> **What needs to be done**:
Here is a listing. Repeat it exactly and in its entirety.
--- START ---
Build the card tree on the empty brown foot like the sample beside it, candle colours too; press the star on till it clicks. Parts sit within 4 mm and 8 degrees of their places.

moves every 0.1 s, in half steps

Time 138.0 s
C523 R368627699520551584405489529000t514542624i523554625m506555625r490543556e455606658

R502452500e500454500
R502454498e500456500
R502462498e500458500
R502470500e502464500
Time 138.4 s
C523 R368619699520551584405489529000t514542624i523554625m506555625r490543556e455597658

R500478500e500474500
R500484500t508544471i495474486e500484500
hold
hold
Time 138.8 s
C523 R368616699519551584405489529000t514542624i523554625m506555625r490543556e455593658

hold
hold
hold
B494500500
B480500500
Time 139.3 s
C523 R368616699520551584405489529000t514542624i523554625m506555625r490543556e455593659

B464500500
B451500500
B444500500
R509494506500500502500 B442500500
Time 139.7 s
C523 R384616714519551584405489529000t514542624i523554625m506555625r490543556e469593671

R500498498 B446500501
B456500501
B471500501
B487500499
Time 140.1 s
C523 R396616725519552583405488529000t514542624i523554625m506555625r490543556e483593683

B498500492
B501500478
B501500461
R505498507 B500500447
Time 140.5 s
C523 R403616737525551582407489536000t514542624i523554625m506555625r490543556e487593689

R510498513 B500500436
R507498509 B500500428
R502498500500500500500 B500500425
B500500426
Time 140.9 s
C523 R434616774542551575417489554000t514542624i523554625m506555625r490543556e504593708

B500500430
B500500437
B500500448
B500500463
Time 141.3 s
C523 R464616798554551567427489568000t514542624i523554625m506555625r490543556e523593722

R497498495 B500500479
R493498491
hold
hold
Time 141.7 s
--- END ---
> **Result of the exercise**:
Build the card tree on the empty brown foot like the sample beside it, candle colours too; press the star on till it clicks. Parts sit within 4 mm and 8 degrees of their places.

moves every 0.1 s, in half steps

Time 138.0 s
C523 R368627699520551584405489529000t514542624i523554625m506555625r490543556e455606658

R502452500e500454500
R502454498e500456500
R502462498e500458500
R502470500e502464500
Time 138.4 s
C523 R368619699520551584405489529000t514542624i523554625m506555625r490543556e455597658

R500478500e500474500
R500484500t508544471i495474486e500484500
hold
hold
Time 138.8 s
C523 R368616699519551584405489529000t514542624i523554625m506555625r490543556e455593658

hold
hold
hold
B494500500
B480500500
Time 139.3 s
C523 R368616699520551584405489529000t514542624i523554625m506555625r490543556e455593659

B464500500
B451500500
B444500500
R509494506500500502500 B442500500
Time 139.7 s
C523 R384616714519551584405489529000t514542624i523554625m506555625r490543556e469593671

R500498498 B446500501
B456500501
B471500501
B487500499
Time 140.1 s
C523 R396616725519552583405488529000t514542624i523554625m506555625r490543556e483593683

B498500492
B501500478
B501500461
R505498507 B500500447
Time 140.5 s
C523 R403616737525551582407489536000t514542624i523554625m506555625r490543556e487593689

R510498513 B500500436
R507498509 B500500428
R502498500500500500500 B500500425
B500500426
Time 140.9 s
C523 R434616774542551575417489554000t514542624i523554625m506555625r490543556e504593708

B500500430
B500500437
B500500448
B500500463
Time 141.3 s
C523 R464616798554551567427489568000t514542624i523554625m506555625r490543556e523593722

R497498495 B500500479
R493498491
hold
hold
Time 141.7 s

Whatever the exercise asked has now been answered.